Плавный полет сменяется стремительными провалами, отчего закладывает уши, а внутренности устремляются к горлу. Экипаж осаживает тысячи лошадиных сил. Тела вжимаются в кресла, лица напряженно-серьезны.
Открывается панорама земли. Извилистые нити дорог, ожерелья игрушечных вагончиков и коробочки домов; блестки водоемов и прямоугольники полей, разделенные шеренгами деревьев.
Прощальный рев двигателей, пружинистое приседание, и под нами – твердь полосы. Доверившие себя рукотворной птице облегченно вздыхают. Так всегда, но никто не признается. Даже себе.
В стальную утробу вползает воздух Родины.
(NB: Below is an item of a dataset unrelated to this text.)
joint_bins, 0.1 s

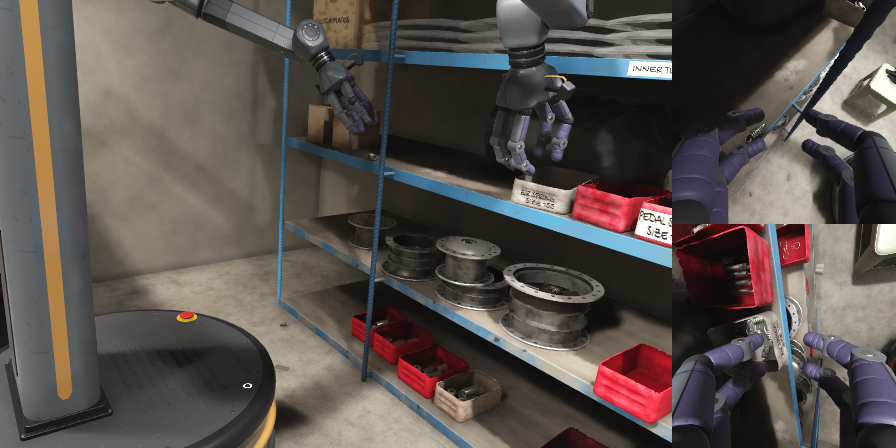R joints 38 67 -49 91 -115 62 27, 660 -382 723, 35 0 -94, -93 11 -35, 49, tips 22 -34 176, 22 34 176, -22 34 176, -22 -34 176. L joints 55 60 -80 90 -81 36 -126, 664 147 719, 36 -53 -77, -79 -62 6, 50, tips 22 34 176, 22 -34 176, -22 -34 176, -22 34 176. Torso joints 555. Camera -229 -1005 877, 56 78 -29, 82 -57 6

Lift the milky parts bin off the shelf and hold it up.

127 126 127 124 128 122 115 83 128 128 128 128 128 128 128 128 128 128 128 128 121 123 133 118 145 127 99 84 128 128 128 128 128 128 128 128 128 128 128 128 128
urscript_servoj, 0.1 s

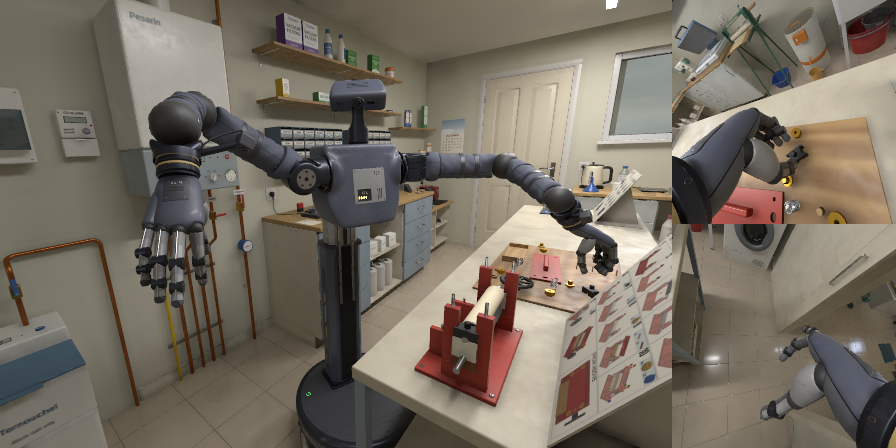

Пусть это всего лишь метафора, но в груди что-то сжимается.
Багажная карусель приносит мою сумку. В бок тычется кулак – здорово, чертяка! Голос Родины… Это не метафора, это мой старый товарищ. С детства соседи по улице. Мальчишеское братство, пропитанное гарью развалин и скрепленное куском макухи. Драки, спина к спине, тимуровская команда.
Припадаем друг к другу, выстукивая на спинах глухую дробь. Отстраняемся, всматриваемся – да, жизнь крепко потрудилась, но узнать можно, и снова слипаемся.
Витек, ко мне? Или… туда?
Витек… Когда за 70, от этого мурашки по коже…
Как договаривались. Туда. ОК?
Американ… ОК… Ладно, ОК – так ОК.
Привычка. У них, что ни слово – ОК, ОК.
Брось. Не оправдывайся. У нас ОК тоже в моде. На самом деле, никакого окэя нет. Сплошной бардак.
На когда-то выутюженной широкой полосе асфальта – плеши выбоин. «Жигуленок» кряхтит и поскрипывает. По бокам – угрюмые громады домов. Безжизненные балконы и огромные лоджии; окна мутные, как запотевшие линзы очков. Я помню эти белые высотки. В окнах было много солнца и неба, на балконах и лоджиях цветы…
Все порушили, сволочи, цедит сквозь зубы мой товарищ и крепко, до упора припечатывает сволочей.
А я вспоминаю Северянина.
… Печальный опыт показал,
Как отвратительна свобода
В руках неумного народа,
Что от свободы одичал…
Проезжаем старую часть города. Улочки, переулки, дворики. Редкие коттеджи. Как сорняки. Кричащая безвкусица.
Пригород. Длинный, с километр, забор. Ворота распахнуты. Конечная остановка жизни…
Рука товарища на моем плече, – я на заправку. Ты не спеши, я подожду. Слышишь? Рука встряхивает меня: может, я с тобой?
Нет, я сам.
Ноги сами несут меня. Теперь я над ними не властен. Быстрее, быстрее… Сердце глухо – бум… бум…
Надо бы остановиться, отдышаться, но я вижу их, вижу!..
… Передо мной могилы родителей. Два надгробия, две стелы, два лица.
Вот мы и встретились, дорогие мои… Как же вы постарели… Как осунулись ваши лица и поблекли глаза… Шесть лет… Вечность… Я знаю, вы ждали… Простите, родные…
Я протираю стелы и плиты, а глаза родителей за мной, за мной… Соскучились… Я тоже…
Прощаясь, я придумывал оправдания, казалось, неоспоримые, а в висках колотилось – бросаешь их, бросаешь, признайся… Но я не признался. И уехал…
Они молчали, а я убеждал себя: уезжаю прощенным. Иначе как бы я уехал?..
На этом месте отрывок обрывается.